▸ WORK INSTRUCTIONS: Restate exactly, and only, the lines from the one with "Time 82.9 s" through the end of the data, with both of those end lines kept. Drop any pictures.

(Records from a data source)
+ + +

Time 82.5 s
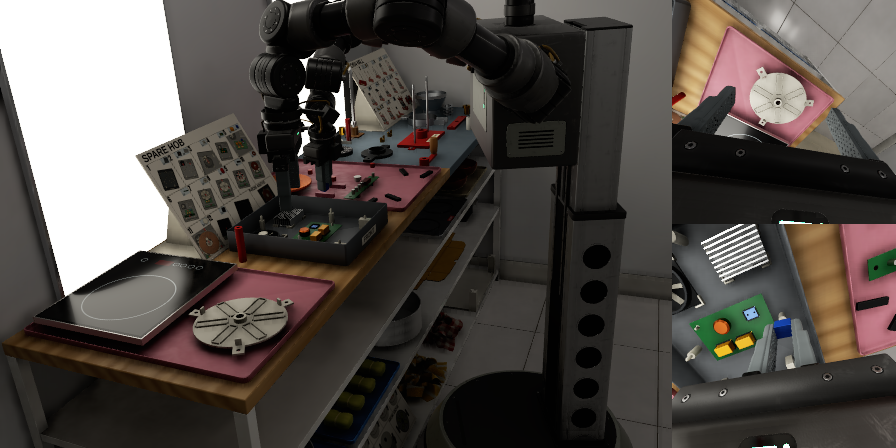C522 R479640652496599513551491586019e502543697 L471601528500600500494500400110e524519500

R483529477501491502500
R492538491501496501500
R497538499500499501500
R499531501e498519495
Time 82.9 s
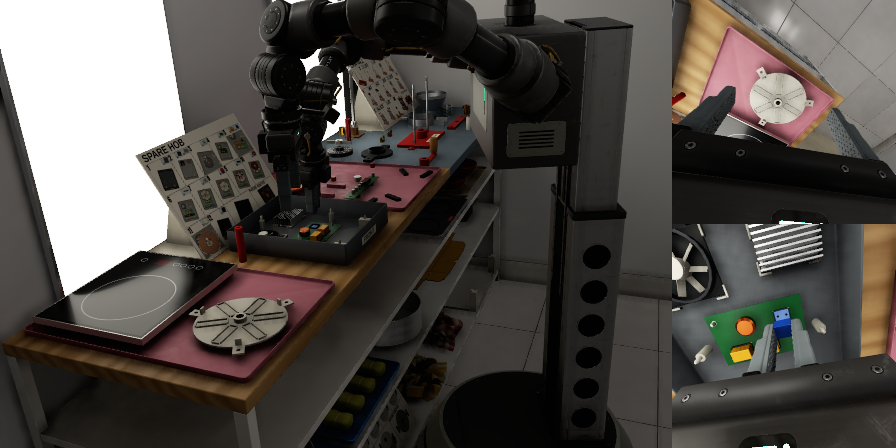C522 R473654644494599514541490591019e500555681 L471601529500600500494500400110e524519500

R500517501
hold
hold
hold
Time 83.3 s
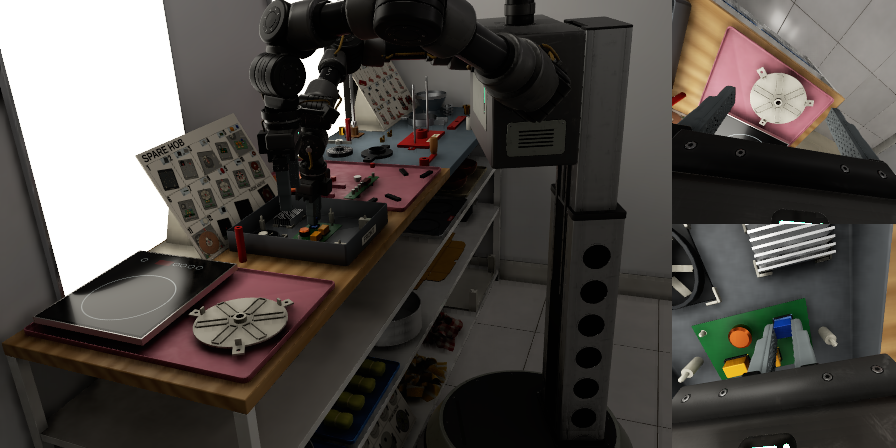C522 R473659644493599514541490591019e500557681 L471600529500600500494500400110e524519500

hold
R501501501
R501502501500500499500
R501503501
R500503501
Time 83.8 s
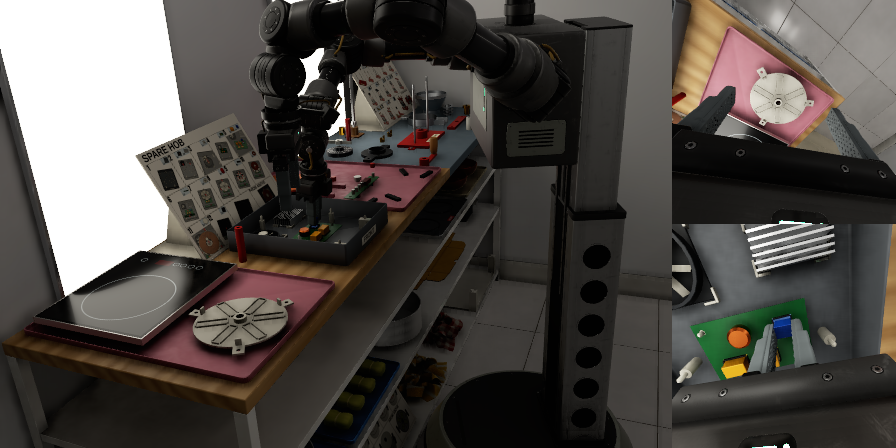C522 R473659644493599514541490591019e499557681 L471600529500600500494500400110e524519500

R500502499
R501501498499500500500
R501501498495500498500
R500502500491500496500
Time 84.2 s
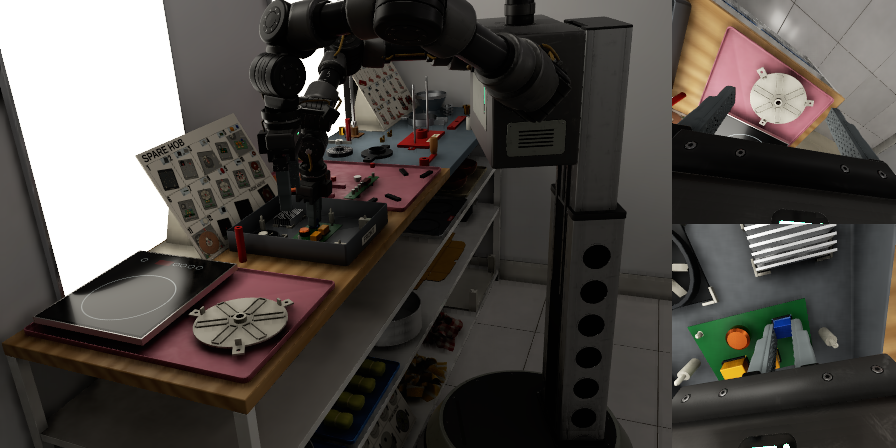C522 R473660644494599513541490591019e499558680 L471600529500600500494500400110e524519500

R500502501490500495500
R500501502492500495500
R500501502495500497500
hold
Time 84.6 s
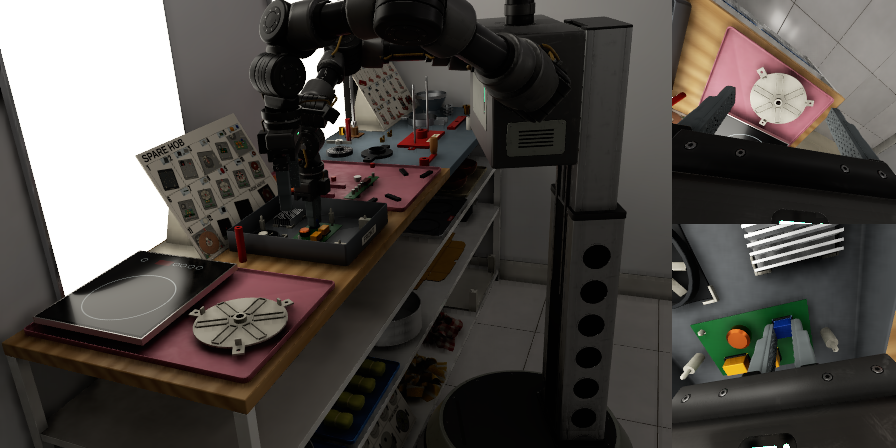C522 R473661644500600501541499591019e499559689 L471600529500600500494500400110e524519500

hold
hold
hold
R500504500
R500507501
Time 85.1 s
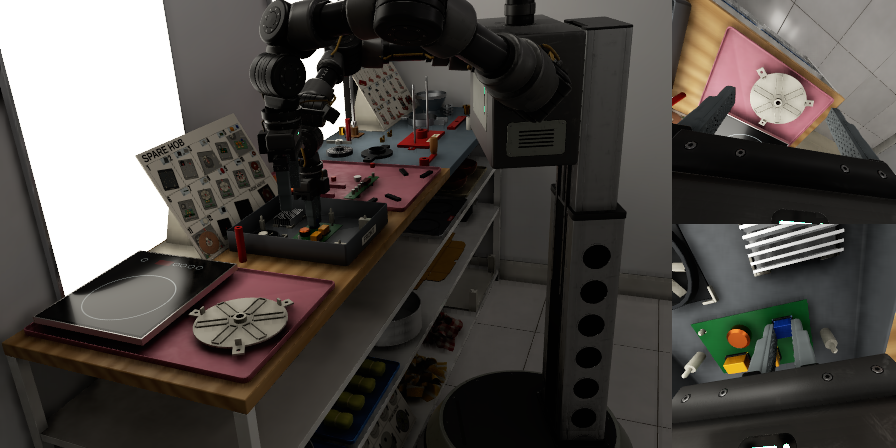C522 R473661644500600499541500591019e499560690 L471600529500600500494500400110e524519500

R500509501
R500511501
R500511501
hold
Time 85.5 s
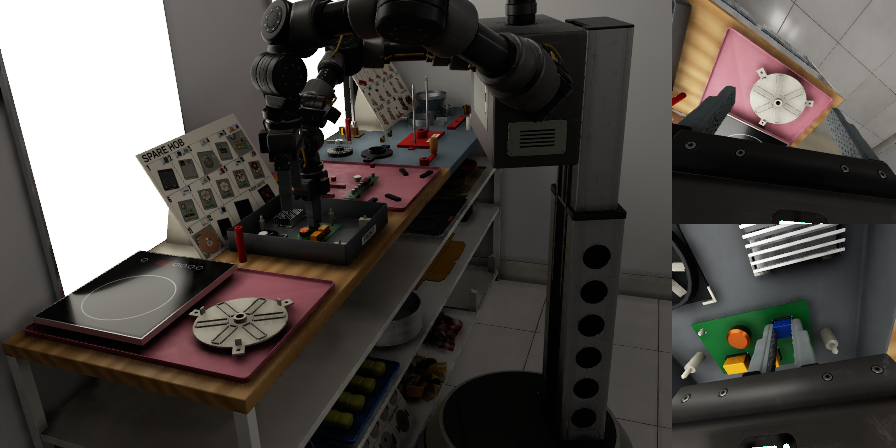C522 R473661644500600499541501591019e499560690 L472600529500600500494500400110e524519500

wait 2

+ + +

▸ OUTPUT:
Time 82.9 s
C522 R473654644494599514541490591019e500555681 L471601529500600500494500400110e524519500

R500517501
hold
hold
hold
Time 83.3 s
C522 R473659644493599514541490591019e500557681 L471600529500600500494500400110e524519500

hold
R501501501
R501502501500500499500
R501503501
R500503501
Time 83.8 s
C522 R473659644493599514541490591019e499557681 L471600529500600500494500400110e524519500

R500502499
R501501498499500500500
R501501498495500498500
R500502500491500496500
Time 84.2 s
C522 R473660644494599513541490591019e499558680 L471600529500600500494500400110e524519500

R500502501490500495500
R500501502492500495500
R500501502495500497500
hold
Time 84.6 s
C522 R473661644500600501541499591019e499559689 L471600529500600500494500400110e524519500

hold
hold
hold
R500504500
R500507501
Time 85.1 s
C522 R473661644500600499541500591019e499560690 L471600529500600500494500400110e524519500

R500509501
R500511501
R500511501
hold
Time 85.5 s
C522 R473661644500600499541501591019e499560690 L472600529500600500494500400110e524519500

wait 2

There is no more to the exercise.